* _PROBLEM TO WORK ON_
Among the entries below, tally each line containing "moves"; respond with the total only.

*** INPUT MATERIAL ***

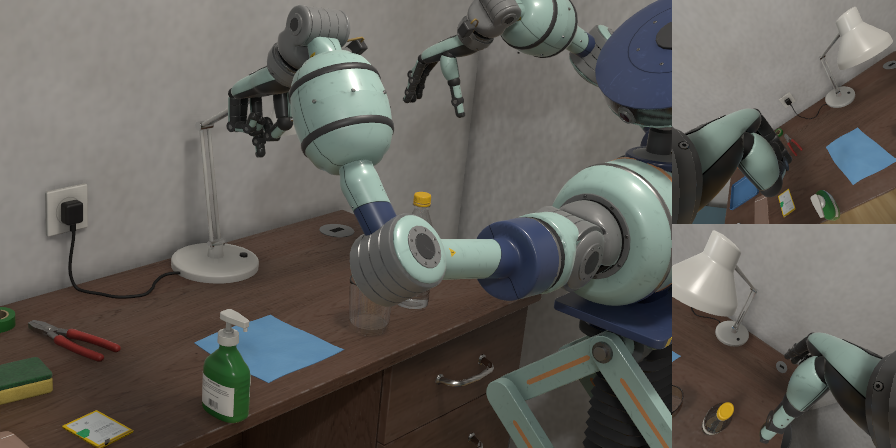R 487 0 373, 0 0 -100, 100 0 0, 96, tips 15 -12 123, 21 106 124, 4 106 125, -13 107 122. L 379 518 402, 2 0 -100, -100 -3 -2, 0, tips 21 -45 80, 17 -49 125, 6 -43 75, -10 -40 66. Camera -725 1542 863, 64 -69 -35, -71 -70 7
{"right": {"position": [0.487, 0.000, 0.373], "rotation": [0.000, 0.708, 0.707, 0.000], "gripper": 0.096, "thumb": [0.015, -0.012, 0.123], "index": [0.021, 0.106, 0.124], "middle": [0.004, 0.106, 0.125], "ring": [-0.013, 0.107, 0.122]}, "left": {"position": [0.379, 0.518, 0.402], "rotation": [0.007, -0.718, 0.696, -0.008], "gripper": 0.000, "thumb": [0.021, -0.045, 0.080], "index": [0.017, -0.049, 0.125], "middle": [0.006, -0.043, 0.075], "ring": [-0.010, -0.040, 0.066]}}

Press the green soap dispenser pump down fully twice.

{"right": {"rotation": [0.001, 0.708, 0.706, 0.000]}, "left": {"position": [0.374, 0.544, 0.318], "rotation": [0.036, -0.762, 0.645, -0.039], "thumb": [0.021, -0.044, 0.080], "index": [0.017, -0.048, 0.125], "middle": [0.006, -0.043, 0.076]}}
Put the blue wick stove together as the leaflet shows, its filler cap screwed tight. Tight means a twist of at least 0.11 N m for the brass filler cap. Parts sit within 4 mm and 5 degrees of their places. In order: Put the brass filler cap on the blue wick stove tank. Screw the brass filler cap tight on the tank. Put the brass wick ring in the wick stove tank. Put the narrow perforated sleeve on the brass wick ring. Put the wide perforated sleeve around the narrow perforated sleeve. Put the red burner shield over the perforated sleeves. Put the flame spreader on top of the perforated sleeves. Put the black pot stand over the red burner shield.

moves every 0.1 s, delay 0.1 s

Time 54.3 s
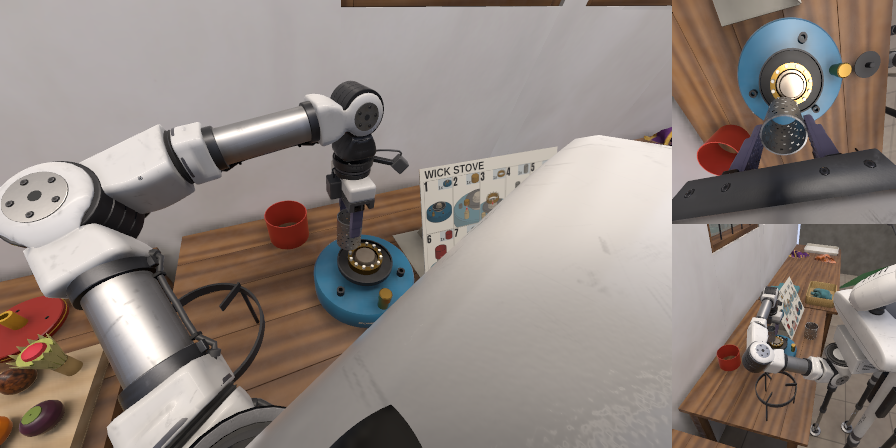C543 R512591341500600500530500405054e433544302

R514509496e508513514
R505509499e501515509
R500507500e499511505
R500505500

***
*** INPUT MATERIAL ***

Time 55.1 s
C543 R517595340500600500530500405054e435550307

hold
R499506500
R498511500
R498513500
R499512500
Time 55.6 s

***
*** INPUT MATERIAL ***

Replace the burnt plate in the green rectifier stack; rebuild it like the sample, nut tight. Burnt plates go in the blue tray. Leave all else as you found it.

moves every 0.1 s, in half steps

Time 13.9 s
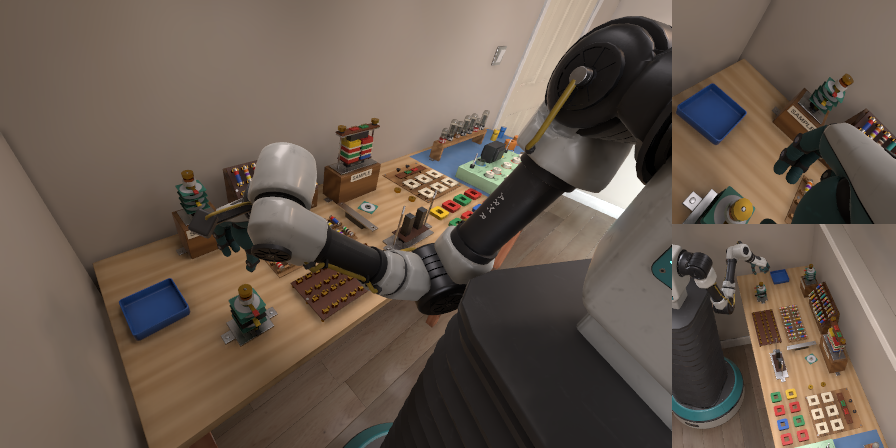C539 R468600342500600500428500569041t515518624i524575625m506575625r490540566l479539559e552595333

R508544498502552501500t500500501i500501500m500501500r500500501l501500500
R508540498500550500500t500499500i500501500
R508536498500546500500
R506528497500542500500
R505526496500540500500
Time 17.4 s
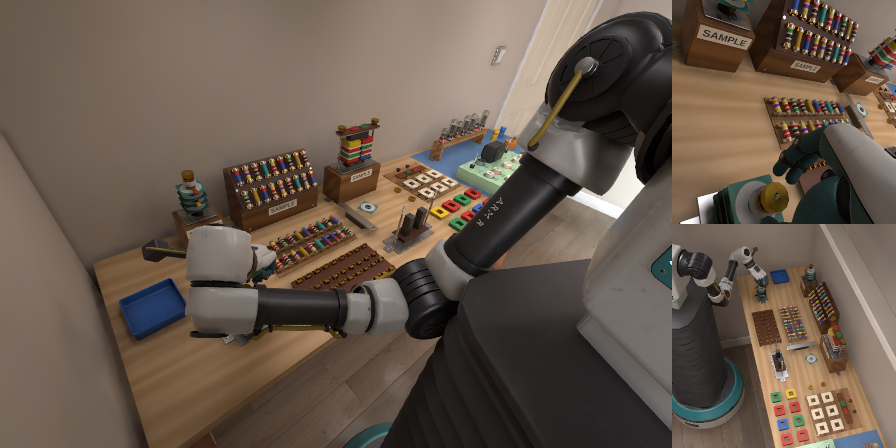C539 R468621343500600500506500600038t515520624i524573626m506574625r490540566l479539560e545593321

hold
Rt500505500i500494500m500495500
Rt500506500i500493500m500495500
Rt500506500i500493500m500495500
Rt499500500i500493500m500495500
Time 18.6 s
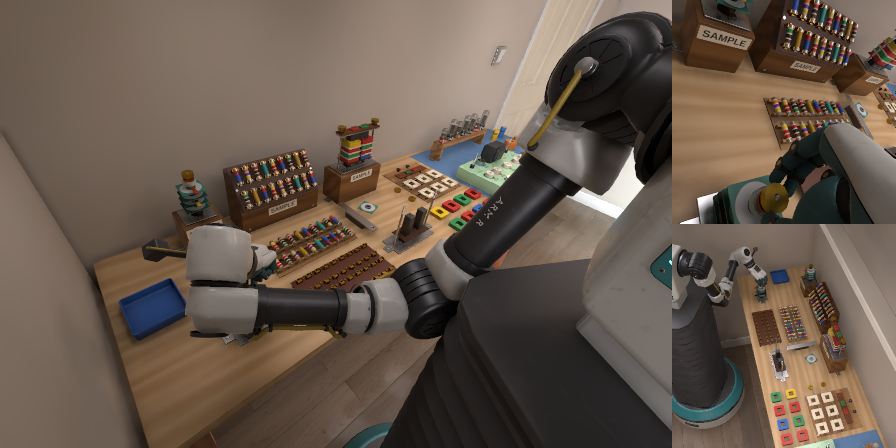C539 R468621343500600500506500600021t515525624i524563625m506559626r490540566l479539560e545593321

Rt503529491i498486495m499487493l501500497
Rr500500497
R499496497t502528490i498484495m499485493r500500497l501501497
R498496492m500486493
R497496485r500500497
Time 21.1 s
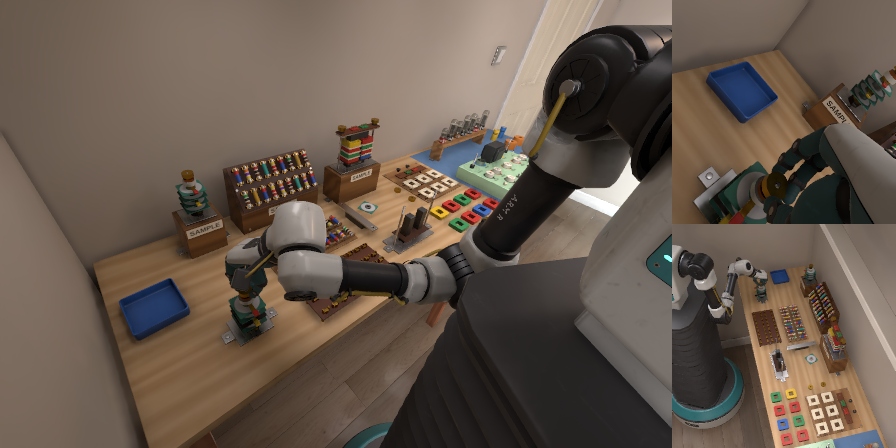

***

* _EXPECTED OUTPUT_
2